Les planteurs de l’archipel de Port-Royal firent preuve d’une complète unanimité dans

leurs sentimens de haine envers les gens du Nord et d’un dévouement absolu à la cause

qu’ils avaient embrassée. Appartenant à une caste de grands seigneurs qui se targuent

d’une noble origine et qui méprisent souverainement les classes ouvrières et mercantiles

de la Nouvelle-Angleterre, les habitants de Beaufort ne voulurent pas même se trouver en

contact avec leurs vainqueurs et s’empressèrent de quitter l’archipel, accompagnés de

leurs familles et de leur suite de Petits Blancs. En cette occasion, ils donnèrent un exemple

qui a été peu suivi dans les États esclavagistes conquis par les Fédéraux : ils mirent le feu

à leur coton, détruisirent tout ce qu’ils ne pouvaient pas emporter, commencèrent euxmêmes

à saccager leurs demeures, et s’ils laissèrent sur pied les récoltes de coton déjà

presque mûres, ce fut uniquement parce qu’ils n’eurent pas le temps de les ravager.

Toutefois il leur restait leur fortune vivante consistant en mulets, en bestiaux et surtout

en esclave. Avant l’arrivée de la flotte fédérale, des planteurs avaient déjà expédié sur le

continent une partie de leurs Nègres, d’autres en avaient prêté au gouvernement de l’État

pour la construction des remparts de Charleston. Mais la majorité des esclaves se

trouvaient encore dans l’archipel lorsque les forts de Port-Royal tombèrent entre les mains

des Yankees. Aussitôt les planteurs songèrent à la retraite. Choisissant d’abord leurs

esclaves les plus robustes et les plus adroits, ceux dont les bras ou l’intelligence

représentaient le plus fort capital, ils les poussèrent devant eux.

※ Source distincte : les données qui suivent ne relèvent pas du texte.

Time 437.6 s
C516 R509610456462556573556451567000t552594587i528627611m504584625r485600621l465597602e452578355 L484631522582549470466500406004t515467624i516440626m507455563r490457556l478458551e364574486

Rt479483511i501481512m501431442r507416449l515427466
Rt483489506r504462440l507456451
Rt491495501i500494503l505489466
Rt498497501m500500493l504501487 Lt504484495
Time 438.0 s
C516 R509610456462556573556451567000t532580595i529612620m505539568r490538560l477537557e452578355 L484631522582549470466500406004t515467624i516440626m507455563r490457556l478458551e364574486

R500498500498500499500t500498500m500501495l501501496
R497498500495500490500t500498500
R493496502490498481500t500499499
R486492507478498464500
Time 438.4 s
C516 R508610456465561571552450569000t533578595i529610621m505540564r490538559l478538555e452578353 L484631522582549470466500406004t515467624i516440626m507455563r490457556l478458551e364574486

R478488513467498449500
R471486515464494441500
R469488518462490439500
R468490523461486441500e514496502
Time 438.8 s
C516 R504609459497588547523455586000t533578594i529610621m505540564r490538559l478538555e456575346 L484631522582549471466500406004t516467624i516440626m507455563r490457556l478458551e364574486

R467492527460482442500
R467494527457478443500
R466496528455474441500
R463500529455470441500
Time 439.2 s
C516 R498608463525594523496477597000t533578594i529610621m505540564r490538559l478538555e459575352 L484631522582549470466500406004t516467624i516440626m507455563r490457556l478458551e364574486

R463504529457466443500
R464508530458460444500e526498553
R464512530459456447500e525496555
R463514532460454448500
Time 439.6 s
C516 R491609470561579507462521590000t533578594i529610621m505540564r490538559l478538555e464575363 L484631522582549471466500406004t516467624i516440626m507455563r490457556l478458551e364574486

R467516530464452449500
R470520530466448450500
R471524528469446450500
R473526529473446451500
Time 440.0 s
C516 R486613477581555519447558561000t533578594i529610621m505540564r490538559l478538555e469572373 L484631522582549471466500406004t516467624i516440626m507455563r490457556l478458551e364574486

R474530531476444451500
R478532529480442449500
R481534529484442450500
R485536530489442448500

Plus d’une fois, si l’on en croit le témoignage unanime des Noirs, ils firent usage de

leurs carabines pour abattre les malheureux qui tâchaient de s’enfuir. Quoi qu’il en soit,

l’approche des troupes fédérales ne permit pas aux sécessionnistes d’emmener tous leurs

esclaves. La plupart des domestiques vieux ou infirmes et les enfants en bas âge, qui

n’avaient qu’une faible valeur monétaire furent abandonnés dans les cases. Parmi les

esclaves des champs, un grand nombre trouvèrent le moyen de se cacher et ne se

montrèrent qu’après le départ de leurs maîtres car ils leur racontaient que le seul but des

féroces Yankees était de les vendre à des planteurs cubains. Dans leur incertitude, les

malheureux préféraient rester sur les plantations, attendant leur destinée dans le voisinage

des cases qui constituaient leur unique foyer. Ils avaient au moins cette triste consolation,

que dans aucun cas les nouveaux venus ne leur imposeraient une condition plus dure que

celle de leur précédent esclavage. On évalue à quelque huit mille le nombre des Noirs qui

restèrent à Beaufort après la fuite de leurs propriétaires. Après avoir pris possession des

forts, William T. Sherman qui, à ce moment-là, commande les forces de l’Union en

Caroline du Sud, émit une proclamation destinée aux Blancs de cet État. Dans ce

manifeste, conçu dans des termes très modérés, il adopta un raisonnement purement

constitutionnel qui l’obligeait encore à ne pas nier la légalité de l’esclavage. Il déclara

donc qu’il ne voulait en aucune manière léser les droits et les privilèges des citoyens ou

de s’immiscer dans leurs institutions locales et sociales, et protesta de son dévouement

respectueux envers le grand État souverain de la Caroline du Sud. Néanmoins, Sherman

affirma aussi que le devoir constitutionnel de sauvegarder l’Union primait tous les autres,

et que le maintien des lois spéciales de l’État devait être subordonné aux nécessités

militaires créées par l’insurrection. En dépit de cette affirmation menaçante, il n’en reste

pas moins qu’il se croyait encore tenu de respecter la loi sur les esclaves fugitifs.